The state outlined findings from its Department of Public Health and Environment and federal investigators in a 32-page revocation notice sent to the mental health facility and its administrators in late June. The 92-bed facility about an hour north of Denver will have 30 days from June 24 to respond.

Contact7 Investigates has compiled more than seven months of reporting – which included interviews and discussions with more than five-dozen current and former patients, their family members and employees, along with state of Colorado officials and investigators – into a 30-minute special: “Dying for Help: A Mental Health Crisis in Clear View.” (You can watch the special in the player above.)

The piece goes into depth on the allegations of unsafe facilities, questionable intake and discharge practices, insurance and billing questions, and patient deaths that the family members and staffers – both current and former – have made to Contact7 Investigates and state and federal investigators.

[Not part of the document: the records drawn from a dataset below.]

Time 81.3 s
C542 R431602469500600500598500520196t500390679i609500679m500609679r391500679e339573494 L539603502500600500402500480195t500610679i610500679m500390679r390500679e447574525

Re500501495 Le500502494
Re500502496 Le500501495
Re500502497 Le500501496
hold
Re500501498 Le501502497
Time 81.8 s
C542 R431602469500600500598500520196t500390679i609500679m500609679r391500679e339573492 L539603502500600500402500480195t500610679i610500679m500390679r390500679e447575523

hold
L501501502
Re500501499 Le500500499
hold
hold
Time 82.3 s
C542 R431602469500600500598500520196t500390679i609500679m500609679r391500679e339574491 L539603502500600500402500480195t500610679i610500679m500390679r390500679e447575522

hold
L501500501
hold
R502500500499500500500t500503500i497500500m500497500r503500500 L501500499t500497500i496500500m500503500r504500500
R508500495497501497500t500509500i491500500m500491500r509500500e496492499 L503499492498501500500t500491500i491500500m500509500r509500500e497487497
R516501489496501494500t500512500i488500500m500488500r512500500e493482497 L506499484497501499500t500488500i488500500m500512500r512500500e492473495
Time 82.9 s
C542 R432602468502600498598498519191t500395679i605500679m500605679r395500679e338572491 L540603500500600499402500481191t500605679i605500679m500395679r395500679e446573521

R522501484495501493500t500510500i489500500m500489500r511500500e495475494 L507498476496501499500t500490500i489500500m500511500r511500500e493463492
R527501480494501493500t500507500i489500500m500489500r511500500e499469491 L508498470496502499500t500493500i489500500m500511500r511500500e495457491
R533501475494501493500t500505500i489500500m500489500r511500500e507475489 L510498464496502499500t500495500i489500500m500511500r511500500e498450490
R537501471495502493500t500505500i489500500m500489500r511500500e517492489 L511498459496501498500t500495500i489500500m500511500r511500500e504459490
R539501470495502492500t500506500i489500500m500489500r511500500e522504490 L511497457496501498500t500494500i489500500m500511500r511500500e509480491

Many of the facility’s administrators have stepped down and been replaced since Contact7 Investigates first started reporting on the facility.

Facility brass and administrators from Clear View’s parent company, Strategic Behavioral Health, respond in the special to the allegations and discuss what steps they say they are taking to improve the facility and its standing with the state.

MORE: Read all the statements from Clear View Behavioral Health and Strategic Behavioral Health sent since January by clicking here.

The Contact7 Investigates probe started in December with two families, who claimed their family members had been held for the purpose of insurance money without receiving proper medical attention. In the initial January report, several current and former employees raised concerns about “inadequate” patient care and staffing issues contributing to what they said was a dangerous working and patient environment.

At the time, at least two state agencies were investigating Clear View Behavioral Health.

Colorado downgrades Clear View Behavioral Health's license amid Contact7 investigation

By Feb. 1, the state had downgraded the facility’s license to a conditional license, and four state and federal agencies were investigating the claims made by the patients, their families and employees current and former. The downgrading of the license came after multiple unannounced visits to the facility by the agencies and a 173-page report.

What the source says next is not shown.